Cryptonetworks have been enabled by Ethereum and other blockchain-based smart contract platforms. Variant’s Jesse Walden coined the name.

Cryptonetworks use open source code, shared state, automated “smart contracts,” and 24/7 global marketplaces. These networks that treat their users fairly may be quicker and cheaper to build since early players can share in the value they create.

Members own and run cryptonetworks. Ownership and control can be encoded in a crypto token. Crypto tokens let humans transmit digital value clearly, instantly, and cheaply.

This ability to affordably encode and transfer ownership makes community-owned digital platforms conceivable.

Community-Owned Betting Platforms

The NYSE began as a member-owned exchange. Sports betting is primed for community-first disruption.

Traditional bookmakers exploit customers. Community-owned betting platforms share economics with users.

Bookmakers are for-profit businesses that enhance user value. Users own and operate community-owned betting platforms. Programmatically, users vote on the platform’s direction, fees, strategy, and budget.

Bookies offer short-term deposit bonuses to keep bettors interested. Community-owned betting platforms offer network tokens. These tokens vest over time to align user and platform interests.

Bookmakers control the entire technical stack. Community-owned betting platforms leverage open-source technology, a blockchain’s shared state, and transparent APIs that won’t be gated.

Bookmakers spend millions on marketing to promote their product. Word-of-mouth marketing grows community-owned betting platforms. Because they own it, community members evangelize.

It’s impossible to describe all the benefits of community-owned betting platforms. Community-owned betting platforms are superior in practically every way (bettors, market makers, developers, etc.).

Bookies can’t adapt

Community ownership is disruptive, thus incumbents won’t survive it.

Traditional for-profit organizations can’t adapt to the community-owned model’s advantages.

Open-source, community-owned betting platforms give participants the best odds.

Traditional incumbents won’t adopt a model because it requires giving up control, profit margin, and intellectual property.

Any for-profit company with millions in revenue will find this difficult.

We believe community-owned betting platforms are an extinction-level event for traditional bookies who can’t adapt.

SportX’s Thesis

Non-custodial exchange enables users transparency, security, and fairness. Built using open-source smart contract software SX Protocol. It provides unprecedented transparency into the platform’s functioning. We’re also constructing the SX Network blockchain, the first public blockchain for sports betting.

When you bet on SportX or an app using SX Protocol, you get SX tokens.
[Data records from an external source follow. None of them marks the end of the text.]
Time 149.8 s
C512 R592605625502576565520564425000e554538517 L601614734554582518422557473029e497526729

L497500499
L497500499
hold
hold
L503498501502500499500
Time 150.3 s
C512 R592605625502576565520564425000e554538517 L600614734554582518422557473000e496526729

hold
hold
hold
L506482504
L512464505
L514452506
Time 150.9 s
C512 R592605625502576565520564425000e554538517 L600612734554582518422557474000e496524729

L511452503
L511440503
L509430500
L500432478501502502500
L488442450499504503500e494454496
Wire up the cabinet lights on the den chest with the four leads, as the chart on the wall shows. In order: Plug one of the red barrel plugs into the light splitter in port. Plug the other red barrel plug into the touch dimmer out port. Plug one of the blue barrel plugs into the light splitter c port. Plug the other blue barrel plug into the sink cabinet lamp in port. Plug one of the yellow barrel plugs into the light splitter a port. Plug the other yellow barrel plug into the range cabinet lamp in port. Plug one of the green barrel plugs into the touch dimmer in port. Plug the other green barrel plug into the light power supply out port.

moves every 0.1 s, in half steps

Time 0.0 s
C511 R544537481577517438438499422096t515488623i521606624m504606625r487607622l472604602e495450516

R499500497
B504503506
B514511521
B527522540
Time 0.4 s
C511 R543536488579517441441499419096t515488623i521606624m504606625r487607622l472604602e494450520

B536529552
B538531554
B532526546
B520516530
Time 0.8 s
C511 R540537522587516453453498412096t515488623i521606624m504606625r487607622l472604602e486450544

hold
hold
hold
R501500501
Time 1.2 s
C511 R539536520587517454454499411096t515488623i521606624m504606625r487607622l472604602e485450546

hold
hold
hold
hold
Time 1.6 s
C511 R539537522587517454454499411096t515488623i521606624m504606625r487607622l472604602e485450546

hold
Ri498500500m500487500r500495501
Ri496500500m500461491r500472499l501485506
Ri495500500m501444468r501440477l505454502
These currencies control SX’s blockchain and protocol. All SportX or SX Protocol revenue goes to the SX Community Fund, which is managed by SX tokens. No value leaks; SX earnings flows to community-held SX tokens.

Studies suggest democratic militaries fight better than dictatorial ones (source). Soldiers are more motivated, organized, and aggressive. Enfranchisement boosts battlefield performance. SportX bets that empowering bettors will do the same in sports betting. Enfranchising bettors is an unbeatable advantage.

Enfranchising bettors is an unbeatable advantage. SportX’s main argument.

The downfall of existing bookies will clear the way for fairer, more trustworthy, community-owned betting services.